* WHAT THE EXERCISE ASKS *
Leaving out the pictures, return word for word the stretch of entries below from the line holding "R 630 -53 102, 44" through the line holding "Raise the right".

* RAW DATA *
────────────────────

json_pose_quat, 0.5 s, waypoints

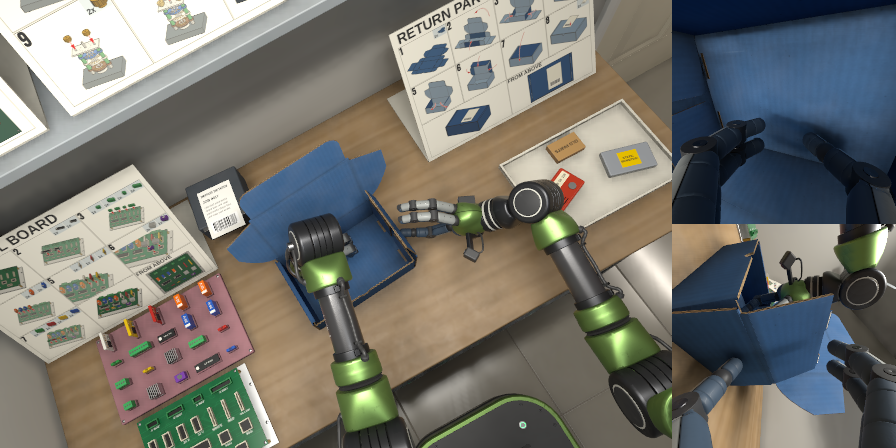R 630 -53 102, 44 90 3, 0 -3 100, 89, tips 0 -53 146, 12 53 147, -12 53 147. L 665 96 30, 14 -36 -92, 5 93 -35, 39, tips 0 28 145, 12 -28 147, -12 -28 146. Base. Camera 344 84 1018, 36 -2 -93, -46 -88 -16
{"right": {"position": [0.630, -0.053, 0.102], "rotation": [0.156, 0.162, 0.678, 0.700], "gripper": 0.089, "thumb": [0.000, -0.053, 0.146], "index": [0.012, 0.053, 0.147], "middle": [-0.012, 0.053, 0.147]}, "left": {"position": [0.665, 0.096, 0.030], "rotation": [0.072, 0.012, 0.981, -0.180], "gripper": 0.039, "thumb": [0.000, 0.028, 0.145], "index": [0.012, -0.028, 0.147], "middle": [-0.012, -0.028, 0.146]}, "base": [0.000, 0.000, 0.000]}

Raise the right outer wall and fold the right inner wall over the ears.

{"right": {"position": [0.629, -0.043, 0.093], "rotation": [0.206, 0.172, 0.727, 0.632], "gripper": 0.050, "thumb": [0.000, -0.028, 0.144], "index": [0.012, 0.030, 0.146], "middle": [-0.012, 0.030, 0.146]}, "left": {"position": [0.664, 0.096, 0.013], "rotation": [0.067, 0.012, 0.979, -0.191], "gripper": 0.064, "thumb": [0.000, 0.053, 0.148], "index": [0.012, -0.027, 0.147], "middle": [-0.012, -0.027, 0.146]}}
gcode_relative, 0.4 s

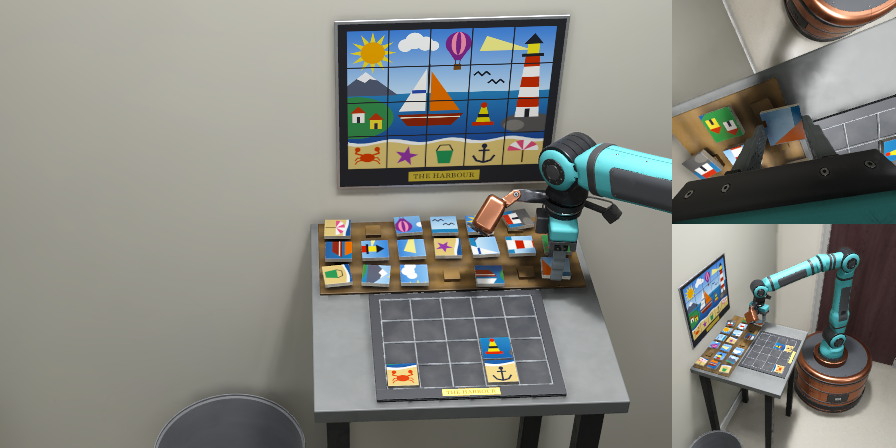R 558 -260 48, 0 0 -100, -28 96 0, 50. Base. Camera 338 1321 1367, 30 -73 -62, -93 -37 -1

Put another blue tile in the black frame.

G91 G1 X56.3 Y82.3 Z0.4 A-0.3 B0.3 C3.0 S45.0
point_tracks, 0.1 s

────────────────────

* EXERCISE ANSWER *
R 630 -53 102, 44 90 3, 0 -3 100, 89, tips 0 -53 146, 12 53 147, -12 53 147. L 665 96 30, 14 -36 -92, 5 93 -35, 39, tips 0 28 145, 12 -28 147, -12 -28 146. Base. Camera 344 84 1018, 36 -2 -93, -46 -88 -16
{"right": {"position": [0.630, -0.053, 0.102], "rotation": [0.156, 0.162, 0.678, 0.700], "gripper": 0.089, "thumb": [0.000, -0.053, 0.146], "index": [0.012, 0.053, 0.147], "middle": [-0.012, 0.053, 0.147]}, "left": {"position": [0.665, 0.096, 0.030], "rotation": [0.072, 0.012, 0.981, -0.180], "gripper": 0.039, "thumb": [0.000, 0.028, 0.145], "index": [0.012, -0.028, 0.147], "middle": [-0.012, -0.028, 0.146]}, "base": [0.000, 0.000, 0.000]}

Raise the right outer wall and fold the right inner wall over the ears.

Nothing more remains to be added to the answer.